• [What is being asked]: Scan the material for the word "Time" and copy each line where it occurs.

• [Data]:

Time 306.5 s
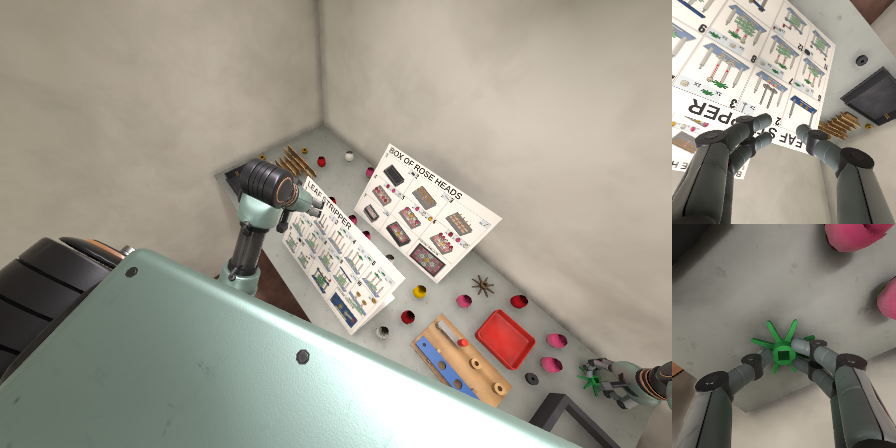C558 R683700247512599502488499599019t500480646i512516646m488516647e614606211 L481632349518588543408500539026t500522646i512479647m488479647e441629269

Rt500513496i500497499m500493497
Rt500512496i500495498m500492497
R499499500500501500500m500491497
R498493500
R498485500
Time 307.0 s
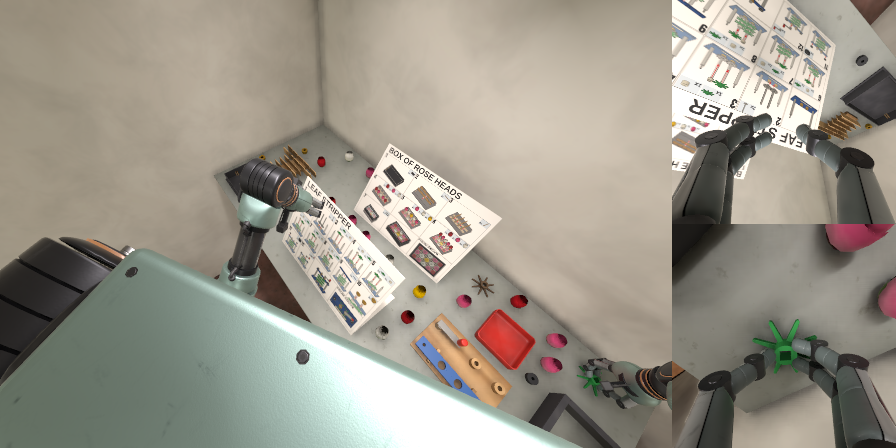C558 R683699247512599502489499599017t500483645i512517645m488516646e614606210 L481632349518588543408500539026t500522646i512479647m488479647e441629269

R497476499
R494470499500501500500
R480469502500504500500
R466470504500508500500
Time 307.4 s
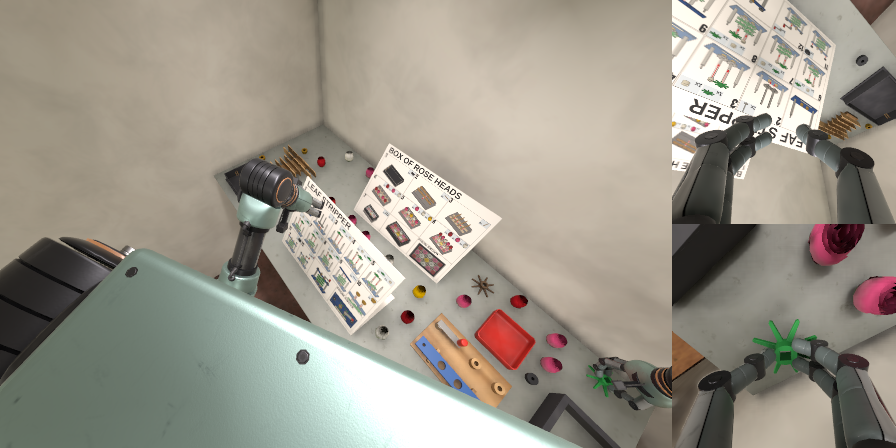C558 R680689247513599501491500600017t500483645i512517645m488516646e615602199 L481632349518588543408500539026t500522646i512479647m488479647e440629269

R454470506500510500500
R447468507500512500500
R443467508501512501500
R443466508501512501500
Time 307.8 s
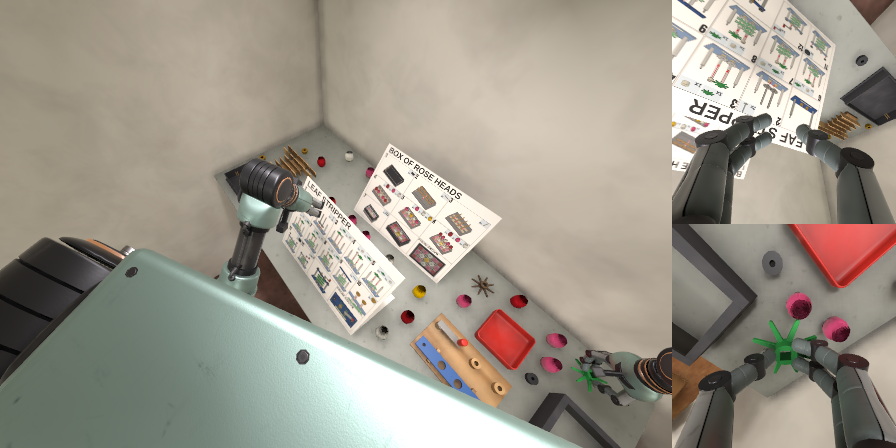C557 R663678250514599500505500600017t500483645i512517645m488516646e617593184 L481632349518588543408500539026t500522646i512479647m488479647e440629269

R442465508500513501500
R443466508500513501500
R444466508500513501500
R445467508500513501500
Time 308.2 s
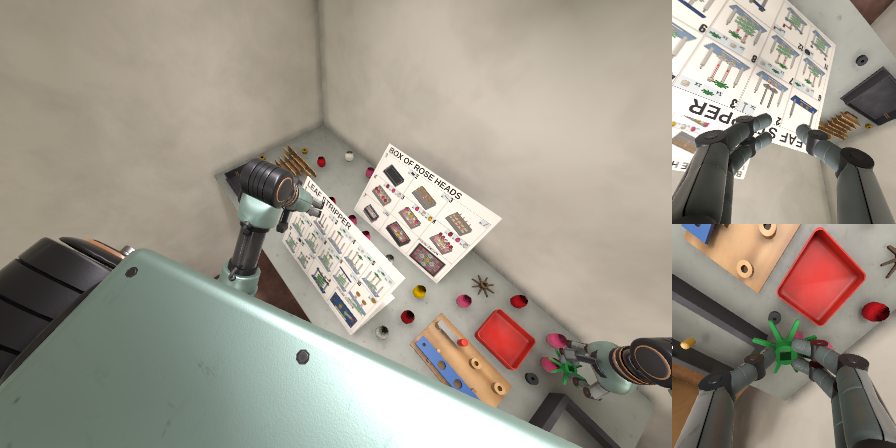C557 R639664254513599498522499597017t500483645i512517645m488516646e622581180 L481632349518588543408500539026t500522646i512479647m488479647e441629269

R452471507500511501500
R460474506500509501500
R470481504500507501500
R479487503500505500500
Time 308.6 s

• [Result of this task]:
Time 306.5 s
Time 307.0 s
Time 307.4 s
Time 307.8 s
Time 308.2 s
Time 308.6 s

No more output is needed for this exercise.